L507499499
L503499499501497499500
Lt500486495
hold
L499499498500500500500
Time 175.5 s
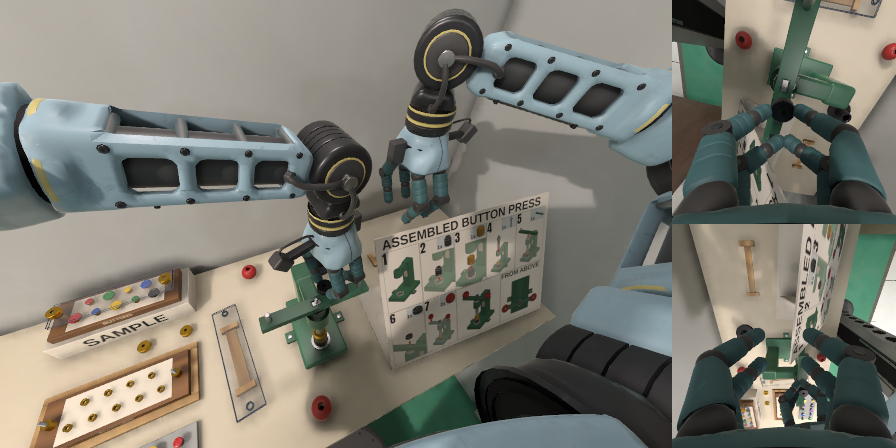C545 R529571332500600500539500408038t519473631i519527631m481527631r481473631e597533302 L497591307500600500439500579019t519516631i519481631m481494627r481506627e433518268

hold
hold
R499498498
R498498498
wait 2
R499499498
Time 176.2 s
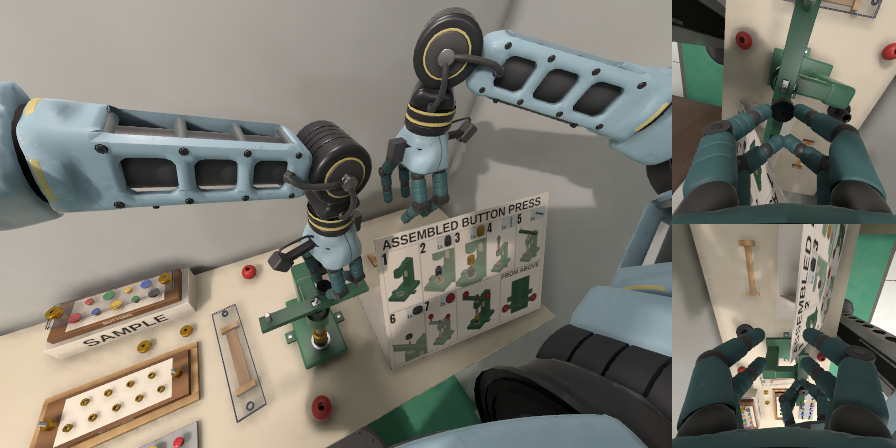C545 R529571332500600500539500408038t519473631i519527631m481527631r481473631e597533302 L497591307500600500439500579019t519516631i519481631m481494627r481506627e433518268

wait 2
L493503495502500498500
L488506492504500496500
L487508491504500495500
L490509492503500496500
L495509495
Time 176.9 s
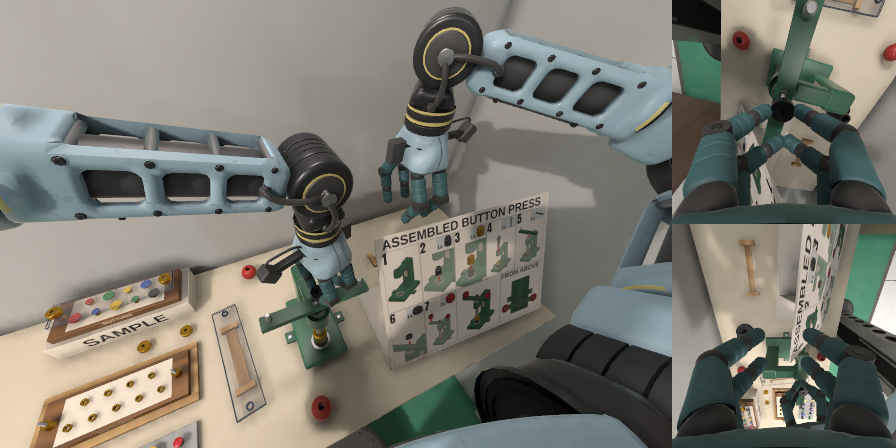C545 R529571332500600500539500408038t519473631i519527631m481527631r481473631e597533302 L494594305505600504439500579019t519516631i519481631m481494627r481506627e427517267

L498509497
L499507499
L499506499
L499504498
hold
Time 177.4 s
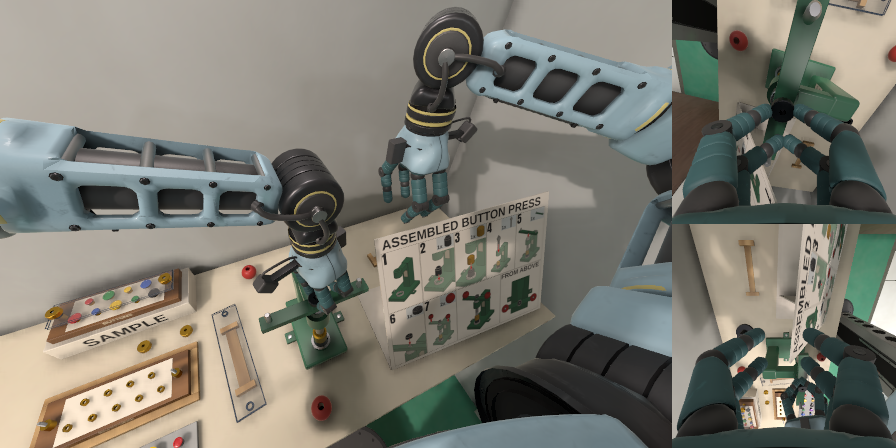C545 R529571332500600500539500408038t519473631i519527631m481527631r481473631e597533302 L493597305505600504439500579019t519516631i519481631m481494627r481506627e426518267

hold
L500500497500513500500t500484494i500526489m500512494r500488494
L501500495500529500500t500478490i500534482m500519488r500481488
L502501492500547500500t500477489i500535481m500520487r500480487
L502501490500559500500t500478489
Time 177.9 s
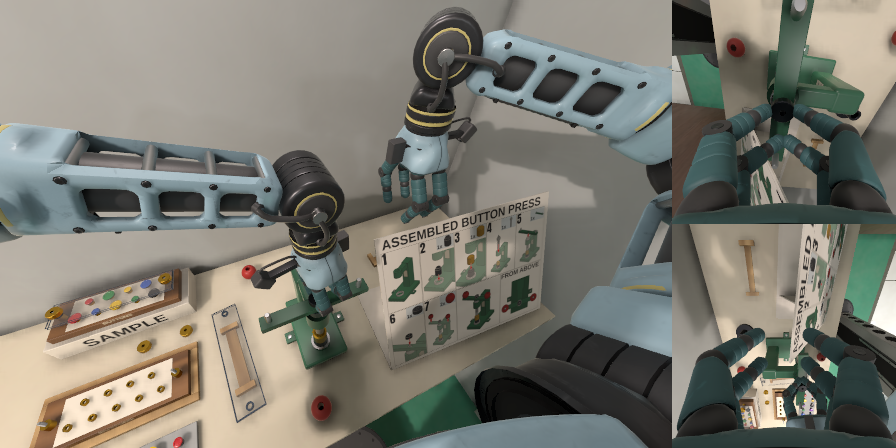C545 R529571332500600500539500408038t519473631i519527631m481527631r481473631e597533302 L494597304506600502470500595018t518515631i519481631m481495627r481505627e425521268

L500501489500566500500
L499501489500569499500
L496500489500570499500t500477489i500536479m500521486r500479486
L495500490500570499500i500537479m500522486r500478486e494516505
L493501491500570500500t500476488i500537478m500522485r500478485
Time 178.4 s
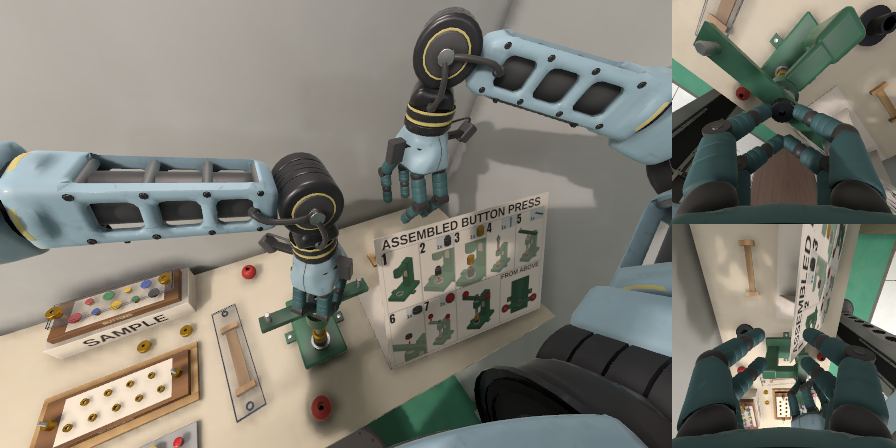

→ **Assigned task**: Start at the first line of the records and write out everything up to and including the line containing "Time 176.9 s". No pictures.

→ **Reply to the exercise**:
L507499499
L503499499501497499500
Lt500486495
hold
L499499498500500500500
Time 175.5 s
C545 R529571332500600500539500408038t519473631i519527631m481527631r481473631e597533302 L497591307500600500439500579019t519516631i519481631m481494627r481506627e433518268

hold
hold
R499498498
R498498498
wait 2
R499499498
Time 176.2 s
C545 R529571332500600500539500408038t519473631i519527631m481527631r481473631e597533302 L497591307500600500439500579019t519516631i519481631m481494627r481506627e433518268

wait 2
L493503495502500498500
L488506492504500496500
L487508491504500495500
L490509492503500496500
L495509495
Time 176.9 s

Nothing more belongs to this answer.